LFR starts with n disconnected nodes, giving each of them a degree (number of stubs) based on the degree distribution.

Also, each node is assigned to a community based on the community size distribution (see part-a and part-b).

The stubs of each node are then classified as either internal, to be connected to other internal stubs of nodes in the same community – or external, to be connected to available external stubs of nodes in other communities (see part-c). This stub partitioning process is controlled by the parameter 𝜇 of the GN benchmark.

The connections between nodes are then assigned randomly as long as a node has available stubs of the appropriate type (internal vs external) (see part-d).

The visualization part-e shows an LFR network with n=500, $\mu$=0.4, $\gamma$=2.5, and $\zeta$=2. Note that the 16 communities have very different sizes, and the nodes are also highly heterogeneous in terms of degree.

Normalized Mutual Information (NMI) Metric

Example: Confusion matrix with two partitions.

Suppose that we have two community partitions, $P_1$ and $P_2$, of the same network. It may be that each partition was generated by a different community detection algorithm – or that one of the two partitions corresponds to the ground truth.

The question we now address is: how can we compare the two partitions?

To make such comparisons in a statistical manner, we need the joint distribution 𝑝$P(C_i^1, C_j^2)$ of the two partitions, i.e., the probability that a node belongs to the i’th community $C_i^1$ of the first partition and the j’th community $C_j^2$ of the second partition.

The marginal distribution $p(C_i^1)$ of the first partition represents the probability that a node belongs to community $C_i^1$ of the first partition. Similarly for the marginal $P(C_j^2)$ of the second partition.

The “confusion matrix” (see the visualization) can be used to calculate the previous joint distribution – as well as the two marginal distributions (last row and last column).

A common way to compare two statistical distributions in Information Theory is through the Mutual Information – this metric quantifies how much information we get for one of two random variables if we know the value of the other. If the two random variables are statistically independent, we do not get any information. If the two random variables are identical, we get the maximum information.

When the two random variables represent the two community partitions of the same network, the definition of Mutual Information is written as:

\[\sum_{i,j} p(C^1_i, C^2_j) \, \log_2 \frac{p(C^1_i, C^2_j) }{p(C^1_i) p(C^2_j)}\]

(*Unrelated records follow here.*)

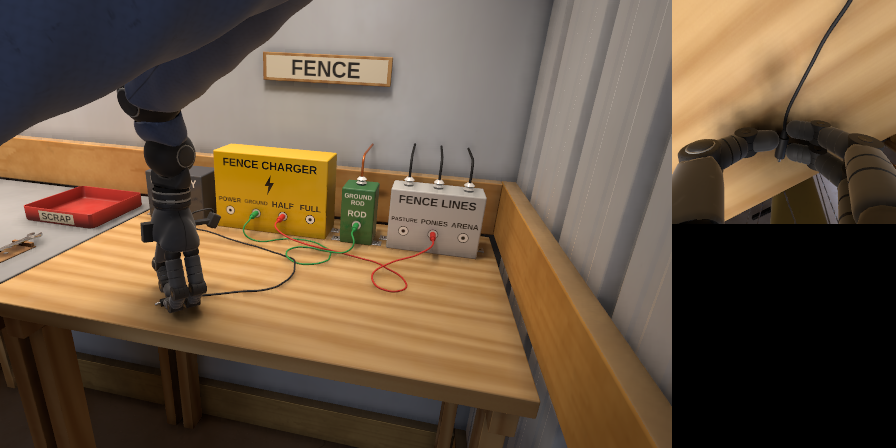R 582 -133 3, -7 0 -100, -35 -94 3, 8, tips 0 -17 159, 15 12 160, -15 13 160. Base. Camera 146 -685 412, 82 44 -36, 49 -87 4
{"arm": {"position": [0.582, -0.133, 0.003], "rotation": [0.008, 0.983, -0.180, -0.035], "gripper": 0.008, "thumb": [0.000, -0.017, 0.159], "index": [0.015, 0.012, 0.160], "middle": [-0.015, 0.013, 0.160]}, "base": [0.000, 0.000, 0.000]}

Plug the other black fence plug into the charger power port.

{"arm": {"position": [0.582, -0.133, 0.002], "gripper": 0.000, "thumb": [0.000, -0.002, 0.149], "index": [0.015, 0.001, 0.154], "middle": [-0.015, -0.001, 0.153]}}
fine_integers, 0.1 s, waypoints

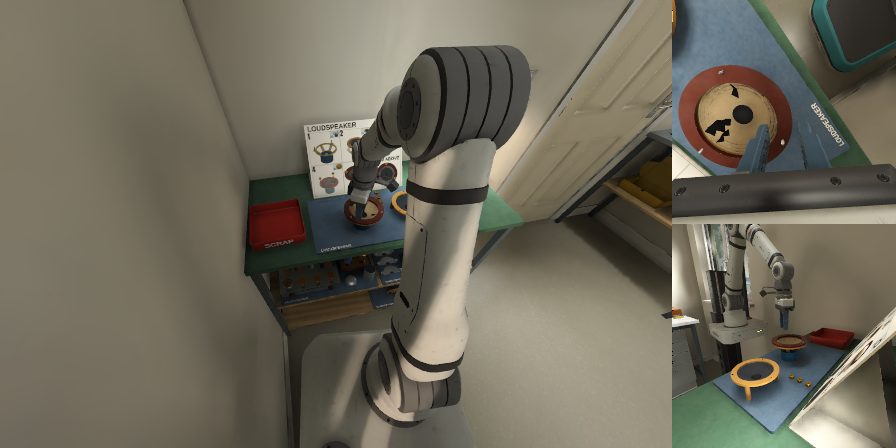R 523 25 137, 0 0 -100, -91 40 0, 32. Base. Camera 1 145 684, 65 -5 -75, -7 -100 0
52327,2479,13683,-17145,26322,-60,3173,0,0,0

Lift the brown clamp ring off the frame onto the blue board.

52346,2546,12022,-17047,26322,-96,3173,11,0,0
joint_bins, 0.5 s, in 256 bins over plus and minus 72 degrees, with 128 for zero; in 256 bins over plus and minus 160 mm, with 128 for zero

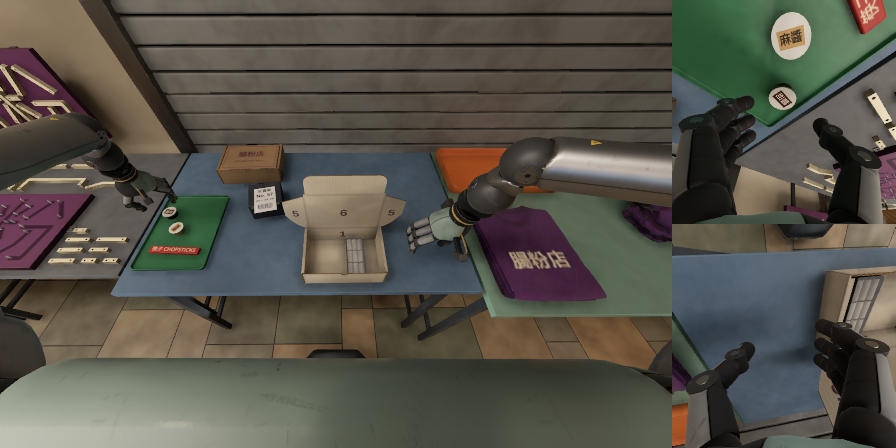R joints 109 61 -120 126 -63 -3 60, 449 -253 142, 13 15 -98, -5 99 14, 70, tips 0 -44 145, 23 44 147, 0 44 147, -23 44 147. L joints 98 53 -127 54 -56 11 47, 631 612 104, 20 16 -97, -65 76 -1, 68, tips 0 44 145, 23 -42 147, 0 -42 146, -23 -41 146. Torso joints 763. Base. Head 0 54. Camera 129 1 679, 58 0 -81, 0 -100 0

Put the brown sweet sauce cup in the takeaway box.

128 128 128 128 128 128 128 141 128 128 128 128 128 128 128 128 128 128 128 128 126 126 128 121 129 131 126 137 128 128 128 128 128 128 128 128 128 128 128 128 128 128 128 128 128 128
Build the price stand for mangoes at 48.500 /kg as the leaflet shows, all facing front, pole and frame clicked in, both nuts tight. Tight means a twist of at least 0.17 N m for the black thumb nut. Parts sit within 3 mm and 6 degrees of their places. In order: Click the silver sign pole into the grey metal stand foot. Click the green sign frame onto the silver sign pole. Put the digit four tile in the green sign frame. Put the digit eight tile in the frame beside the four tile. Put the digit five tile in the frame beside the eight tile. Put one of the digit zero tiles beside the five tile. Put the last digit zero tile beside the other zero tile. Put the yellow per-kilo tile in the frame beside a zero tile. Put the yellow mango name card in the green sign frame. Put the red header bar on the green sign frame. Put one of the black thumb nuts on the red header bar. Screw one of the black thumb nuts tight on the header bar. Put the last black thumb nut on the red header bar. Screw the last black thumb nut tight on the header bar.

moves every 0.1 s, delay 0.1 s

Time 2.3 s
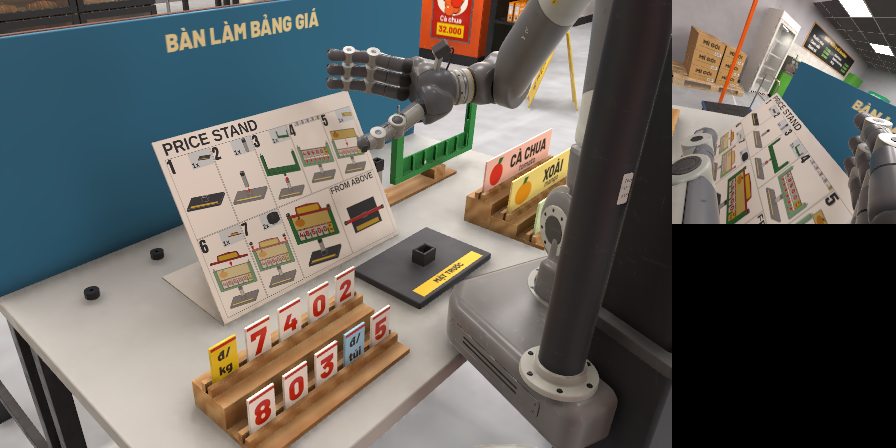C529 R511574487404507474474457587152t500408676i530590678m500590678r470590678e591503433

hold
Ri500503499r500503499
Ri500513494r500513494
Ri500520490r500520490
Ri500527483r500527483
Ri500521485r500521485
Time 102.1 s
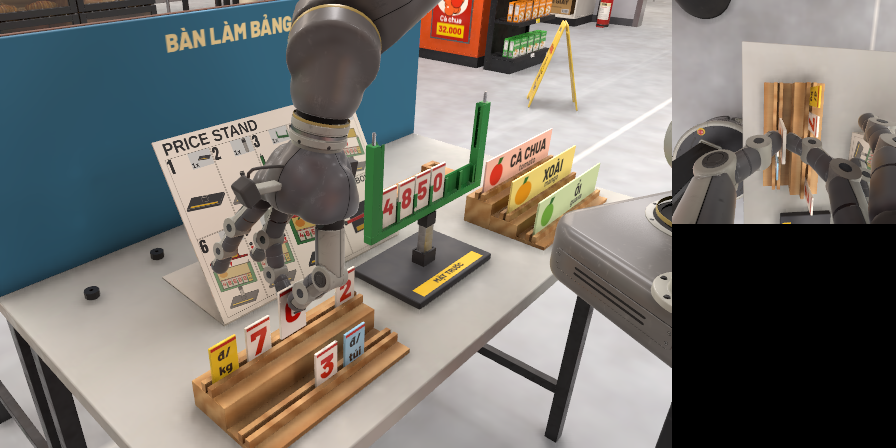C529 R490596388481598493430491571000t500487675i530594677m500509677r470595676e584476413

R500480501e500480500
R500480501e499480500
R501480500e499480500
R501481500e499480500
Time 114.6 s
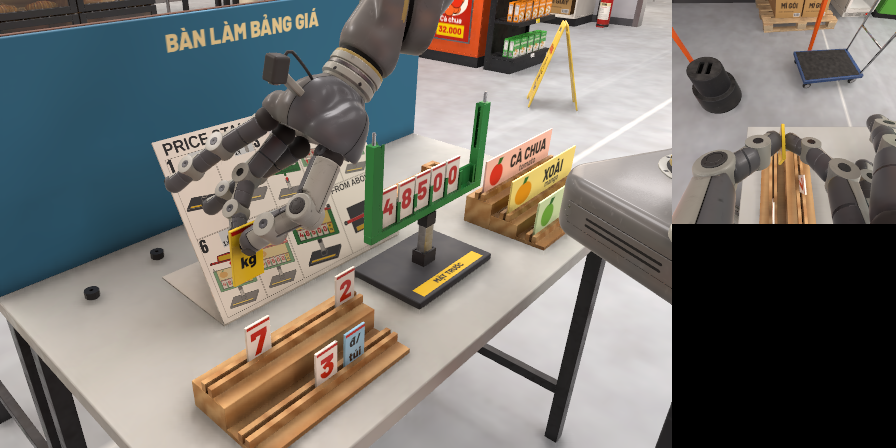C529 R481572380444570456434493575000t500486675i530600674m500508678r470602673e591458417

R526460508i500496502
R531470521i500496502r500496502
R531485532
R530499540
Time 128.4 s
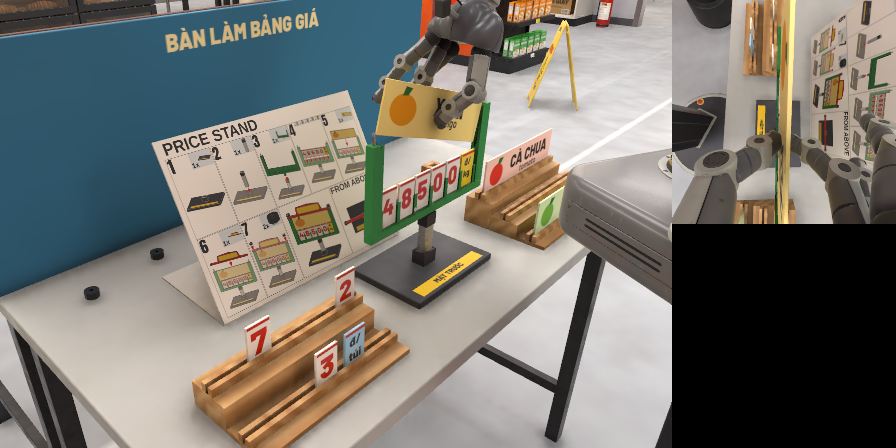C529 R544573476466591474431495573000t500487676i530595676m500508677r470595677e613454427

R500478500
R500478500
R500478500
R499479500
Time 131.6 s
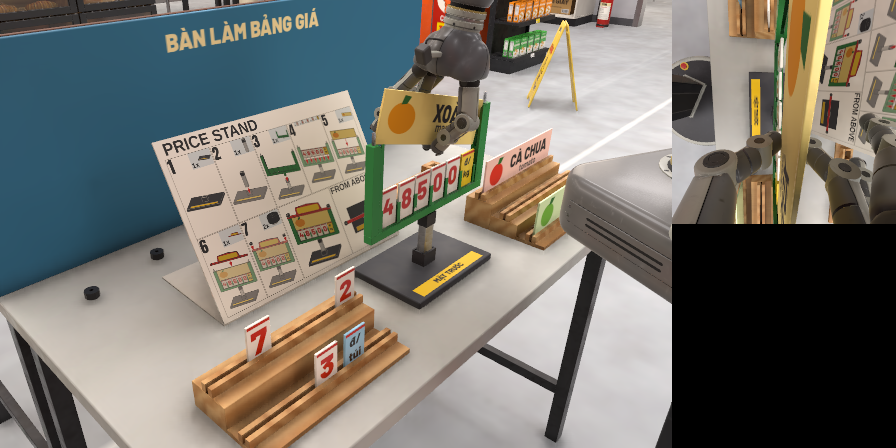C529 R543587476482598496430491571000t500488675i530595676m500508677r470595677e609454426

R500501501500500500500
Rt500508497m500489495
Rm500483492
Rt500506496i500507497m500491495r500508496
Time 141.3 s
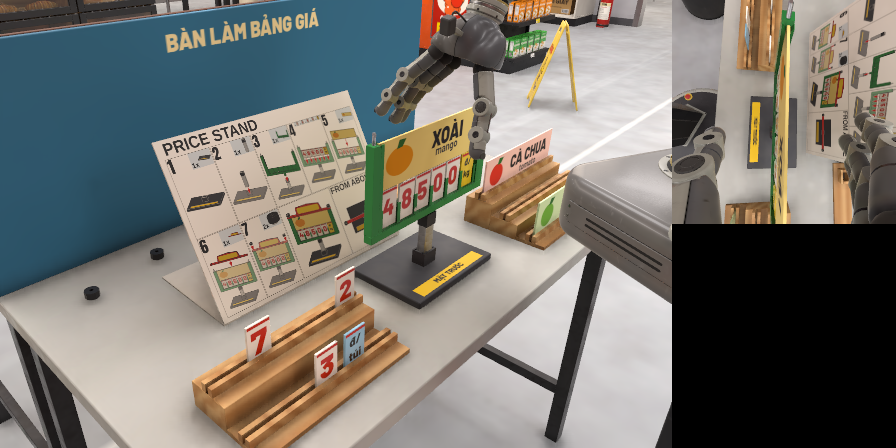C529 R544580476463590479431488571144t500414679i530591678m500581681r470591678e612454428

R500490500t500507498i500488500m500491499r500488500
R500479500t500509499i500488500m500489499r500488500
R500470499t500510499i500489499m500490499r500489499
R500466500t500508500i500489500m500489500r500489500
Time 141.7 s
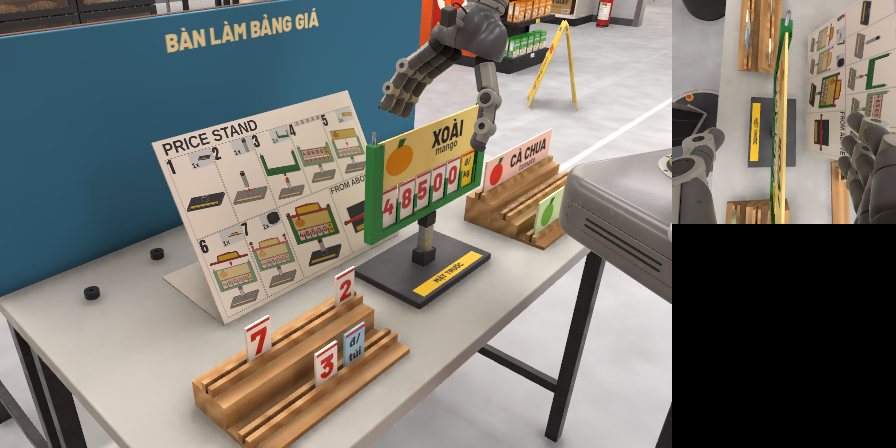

To get a metric that varies between 0 (statistically independent partitions) and 1 (identical partitions), we need to normalize the mutual information with the average entropy of the two partitions,

\[\frac{1}{2} [H(p(C^1)) + H(p(C^2))]\]

Recall that $H(p(X))$ is the entropy of the distribution p(X) of random variable X, defined as:

\[H(X) = - \sum_x p(x) \, \log_2 p(x)\]

So, to summarize, the Normalized Mutual Information metric (NMI) is defined as:

\[\mbox{NMI} = I_n = \frac{\sum_{i,j} p(C^1_i, C^2_j) \, \log_2 \frac{p(C^1_i, C^2_j) }{p(C^1_i) p(C^2_j)}} {\frac{1}{2} [H(p(C^1)) + H(p(C^2))]}\]

Food for Thought

Show that the minimum value of the mutual information metric results when the two partitions are statistically independent, and that the maximum value results when they are identical. Also, what is that maximum value?.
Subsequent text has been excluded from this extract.